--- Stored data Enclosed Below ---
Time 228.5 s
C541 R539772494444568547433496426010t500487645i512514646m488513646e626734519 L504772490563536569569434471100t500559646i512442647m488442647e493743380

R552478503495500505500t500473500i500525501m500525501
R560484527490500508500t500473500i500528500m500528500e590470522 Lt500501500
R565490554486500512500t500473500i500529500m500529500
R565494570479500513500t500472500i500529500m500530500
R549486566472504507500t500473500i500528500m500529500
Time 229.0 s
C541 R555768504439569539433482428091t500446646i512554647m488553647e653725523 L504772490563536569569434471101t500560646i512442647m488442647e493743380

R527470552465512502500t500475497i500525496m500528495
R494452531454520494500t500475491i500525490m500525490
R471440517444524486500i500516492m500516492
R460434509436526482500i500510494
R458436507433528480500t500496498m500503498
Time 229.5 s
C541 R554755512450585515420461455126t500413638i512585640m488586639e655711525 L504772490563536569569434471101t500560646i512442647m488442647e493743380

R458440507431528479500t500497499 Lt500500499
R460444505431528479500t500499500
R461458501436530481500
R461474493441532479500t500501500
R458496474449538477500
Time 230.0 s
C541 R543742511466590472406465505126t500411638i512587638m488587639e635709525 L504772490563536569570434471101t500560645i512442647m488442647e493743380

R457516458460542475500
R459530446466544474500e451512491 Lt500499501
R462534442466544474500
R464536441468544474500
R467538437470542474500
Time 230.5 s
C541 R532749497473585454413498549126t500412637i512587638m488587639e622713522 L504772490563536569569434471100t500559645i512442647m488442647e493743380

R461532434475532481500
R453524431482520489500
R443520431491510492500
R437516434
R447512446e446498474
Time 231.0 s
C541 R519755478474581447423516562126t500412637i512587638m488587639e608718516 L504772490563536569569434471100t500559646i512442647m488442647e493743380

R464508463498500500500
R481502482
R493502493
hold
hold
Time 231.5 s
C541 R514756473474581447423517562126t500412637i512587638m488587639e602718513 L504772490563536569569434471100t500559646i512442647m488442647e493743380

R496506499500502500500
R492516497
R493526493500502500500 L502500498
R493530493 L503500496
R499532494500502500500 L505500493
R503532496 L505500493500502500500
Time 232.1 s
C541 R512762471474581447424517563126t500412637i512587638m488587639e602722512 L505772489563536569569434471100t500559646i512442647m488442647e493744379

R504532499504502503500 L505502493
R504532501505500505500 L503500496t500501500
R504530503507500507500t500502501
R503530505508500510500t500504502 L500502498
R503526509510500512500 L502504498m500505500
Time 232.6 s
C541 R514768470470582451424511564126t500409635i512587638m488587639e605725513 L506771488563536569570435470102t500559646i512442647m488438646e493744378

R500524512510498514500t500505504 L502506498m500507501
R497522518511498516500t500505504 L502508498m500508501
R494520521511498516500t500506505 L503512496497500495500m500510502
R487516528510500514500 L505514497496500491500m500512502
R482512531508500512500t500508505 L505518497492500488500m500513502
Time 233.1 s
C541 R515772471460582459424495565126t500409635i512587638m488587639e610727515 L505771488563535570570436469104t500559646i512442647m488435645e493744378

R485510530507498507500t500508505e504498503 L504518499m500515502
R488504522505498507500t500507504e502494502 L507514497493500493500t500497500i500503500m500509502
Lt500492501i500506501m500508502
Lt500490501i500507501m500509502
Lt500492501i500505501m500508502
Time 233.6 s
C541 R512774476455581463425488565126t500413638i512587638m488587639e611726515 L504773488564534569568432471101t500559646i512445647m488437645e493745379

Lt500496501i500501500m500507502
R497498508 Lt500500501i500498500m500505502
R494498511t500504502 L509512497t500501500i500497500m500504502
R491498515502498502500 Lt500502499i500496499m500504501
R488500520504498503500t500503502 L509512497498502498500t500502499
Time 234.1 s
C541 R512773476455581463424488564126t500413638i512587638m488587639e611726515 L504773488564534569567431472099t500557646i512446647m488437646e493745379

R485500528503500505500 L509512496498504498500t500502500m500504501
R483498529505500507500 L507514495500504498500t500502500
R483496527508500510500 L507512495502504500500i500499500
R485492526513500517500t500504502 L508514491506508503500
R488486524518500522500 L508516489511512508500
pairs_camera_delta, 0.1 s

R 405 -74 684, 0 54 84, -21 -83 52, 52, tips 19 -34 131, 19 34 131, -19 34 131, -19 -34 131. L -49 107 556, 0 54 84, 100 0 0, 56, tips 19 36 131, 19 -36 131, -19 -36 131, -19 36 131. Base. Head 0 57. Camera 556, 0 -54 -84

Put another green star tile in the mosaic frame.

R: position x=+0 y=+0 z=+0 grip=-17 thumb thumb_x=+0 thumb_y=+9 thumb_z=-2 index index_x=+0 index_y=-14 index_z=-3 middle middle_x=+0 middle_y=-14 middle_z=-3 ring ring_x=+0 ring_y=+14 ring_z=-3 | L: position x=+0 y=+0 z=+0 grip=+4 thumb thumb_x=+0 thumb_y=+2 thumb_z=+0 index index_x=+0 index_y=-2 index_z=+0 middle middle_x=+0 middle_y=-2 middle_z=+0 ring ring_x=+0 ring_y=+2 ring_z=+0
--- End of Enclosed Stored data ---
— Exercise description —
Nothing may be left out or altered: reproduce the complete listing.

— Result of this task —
Time 228.5 s
C541 R539772494444568547433496426010t500487645i512514646m488513646e626734519 L504772490563536569569434471100t500559646i512442647m488442647e493743380

R552478503495500505500t500473500i500525501m500525501
R560484527490500508500t500473500i500528500m500528500e590470522 Lt500501500
R565490554486500512500t500473500i500529500m500529500
R565494570479500513500t500472500i500529500m500530500
R549486566472504507500t500473500i500528500m500529500
Time 229.0 s
C541 R555768504439569539433482428091t500446646i512554647m488553647e653725523 L504772490563536569569434471101t500560646i512442647m488442647e493743380

R527470552465512502500t500475497i500525496m500528495
R494452531454520494500t500475491i500525490m500525490
R471440517444524486500i500516492m500516492
R460434509436526482500i500510494
R458436507433528480500t500496498m500503498
Time 229.5 s
C541 R554755512450585515420461455126t500413638i512585640m488586639e655711525 L504772490563536569569434471101t500560646i512442647m488442647e493743380

R458440507431528479500t500497499 Lt500500499
R460444505431528479500t500499500
R461458501436530481500
R461474493441532479500t500501500
R458496474449538477500
Time 230.0 s
C541 R543742511466590472406465505126t500411638i512587638m488587639e635709525 L504772490563536569570434471101t500560645i512442647m488442647e493743380

R457516458460542475500
R459530446466544474500e451512491 Lt500499501
R462534442466544474500
R464536441468544474500
R467538437470542474500
Time 230.5 s
C541 R532749497473585454413498549126t500412637i512587638m488587639e622713522 L504772490563536569569434471100t500559645i512442647m488442647e493743380

R461532434475532481500
R453524431482520489500
R443520431491510492500
R437516434
R447512446e446498474
Time 231.0 s
C541 R519755478474581447423516562126t500412637i512587638m488587639e608718516 L504772490563536569569434471100t500559646i512442647m488442647e493743380

R464508463498500500500
R481502482
R493502493
hold
hold
Time 231.5 s
C541 R514756473474581447423517562126t500412637i512587638m488587639e602718513 L504772490563536569569434471100t500559646i512442647m488442647e493743380

R496506499500502500500
R492516497
R493526493500502500500 L502500498
R493530493 L503500496
R499532494500502500500 L505500493
R503532496 L505500493500502500500
Time 232.1 s
C541 R512762471474581447424517563126t500412637i512587638m488587639e602722512 L505772489563536569569434471100t500559646i512442647m488442647e493744379

R504532499504502503500 L505502493
R504532501505500505500 L503500496t500501500
R504530503507500507500t500502501
R503530505508500510500t500504502 L500502498
R503526509510500512500 L502504498m500505500
Time 232.6 s
C541 R514768470470582451424511564126t500409635i512587638m488587639e605725513 L506771488563536569570435470102t500559646i512442647m488438646e493744378

R500524512510498514500t500505504 L502506498m500507501
R497522518511498516500t500505504 L502508498m500508501
R494520521511498516500t500506505 L503512496497500495500m500510502
R487516528510500514500 L505514497496500491500m500512502
R482512531508500512500t500508505 L505518497492500488500m500513502
Time 233.1 s
C541 R515772471460582459424495565126t500409635i512587638m488587639e610727515 L505771488563535570570436469104t500559646i512442647m488435645e493744378

R485510530507498507500t500508505e504498503 L504518499m500515502
R488504522505498507500t500507504e502494502 L507514497493500493500t500497500i500503500m500509502
Lt500492501i500506501m500508502
Lt500490501i500507501m500509502
Lt500492501i500505501m500508502
Time 233.6 s
C541 R512774476455581463425488565126t500413638i512587638m488587639e611726515 L504773488564534569568432471101t500559646i512445647m488437645e493745379

Lt500496501i500501500m500507502
R497498508 Lt500500501i500498500m500505502
R494498511t500504502 L509512497t500501500i500497500m500504502
R491498515502498502500 Lt500502499i500496499m500504501
R488500520504498503500t500503502 L509512497498502498500t500502499
Time 234.1 s
C541 R512773476455581463424488564126t500413638i512587638m488587639e611726515 L504773488564534569567431472099t500557646i512446647m488437646e493745379

R485500528503500505500 L509512496498504498500t500502500m500504501
R483498529505500507500 L507514495500504498500t500502500
R483496527508500510500 L507512495502504500500i500499500
R485492526513500517500t500504502 L508514491506508503500
R488486524518500522500 L508516489511512508500
pairs_camera_delta, 0.1 s

R 405 -74 684, 0 54 84, -21 -83 52, 52, tips 19 -34 131, 19 34 131, -19 34 131, -19 -34 131. L -49 107 556, 0 54 84, 100 0 0, 56, tips 19 36 131, 19 -36 131, -19 -36 131, -19 36 131. Base. Head 0 57. Camera 556, 0 -54 -84

Put another green star tile in the mosaic frame.

R: position x=+0 y=+0 z=+0 grip=-17 thumb thumb_x=+0 thumb_y=+9 thumb_z=-2 index index_x=+0 index_y=-14 index_z=-3 middle middle_x=+0 middle_y=-14 middle_z=-3 ring ring_x=+0 ring_y=+14 ring_z=-3 | L: position x=+0 y=+0 z=+0 grip=+4 thumb thumb_x=+0 thumb_y=+2 thumb_z=+0 index index_x=+0 index_y=-2 index_z=+0 middle middle_x=+0 middle_y=-2 middle_z=+0 ring ring_x=+0 ring_y=+2 ring_z=+0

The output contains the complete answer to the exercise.